Phishing Website Detection: A Dataset-Centric Approach for Enhanced Security
DOI:
https://doi.org/10.56294/dm2024.223Keywords:
Machine learning, Phishing attacks, CybersecurityAbstract
Introduction; Phishing involves cybercriminals creating fake websites that appear to be real sites with the aim of obtaining personal information. With the increasing sophistication of phishing websites, machine learning today provides a useful approach to scan and counter such attacks.
Objective; In this study, we seek to apply machine learning algorithms on the dataset - Phishing_Legitimate_full.csv – which consists of phishing websites and genuine websites that have been labeled.

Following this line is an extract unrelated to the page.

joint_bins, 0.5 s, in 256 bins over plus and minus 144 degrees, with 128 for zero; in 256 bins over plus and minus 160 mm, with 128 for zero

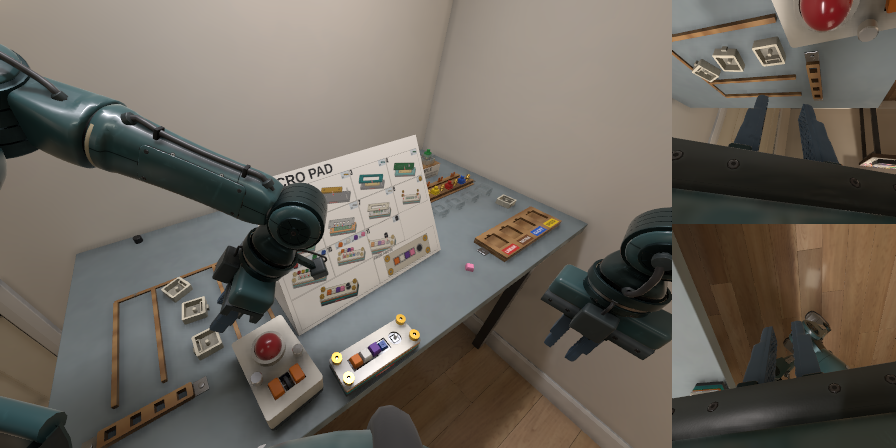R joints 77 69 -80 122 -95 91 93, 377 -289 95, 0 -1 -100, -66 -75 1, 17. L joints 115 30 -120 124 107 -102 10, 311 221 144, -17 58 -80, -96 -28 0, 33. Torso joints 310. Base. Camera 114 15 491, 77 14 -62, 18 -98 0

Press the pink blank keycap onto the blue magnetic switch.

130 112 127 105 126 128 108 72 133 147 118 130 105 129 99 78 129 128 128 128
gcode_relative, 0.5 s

Method; This paper aims to identify the most effective feature selection method for predicting phishing websites.
Result; The findings highlight the potential of machine learning in enhancing cybersecurity by automating threat detection and intelligence. Phishing attacks rely on social engineering strategies to present deceptive links as trustworthy sources, deceiving individuals into sharing confidential data.
Conclusion; This study explores the utilization of curated datasets and machine learning algorithms to develop adaptive and efficient phishing detection mechanisms, providing a robust defense against such malicious activities
References
1. Wu L, Du X, Wu J. Effective defense schemes for phishing attacks on mobile computing platforms. IEEE Trans Veh Technol. 2015;65(8):6678–91.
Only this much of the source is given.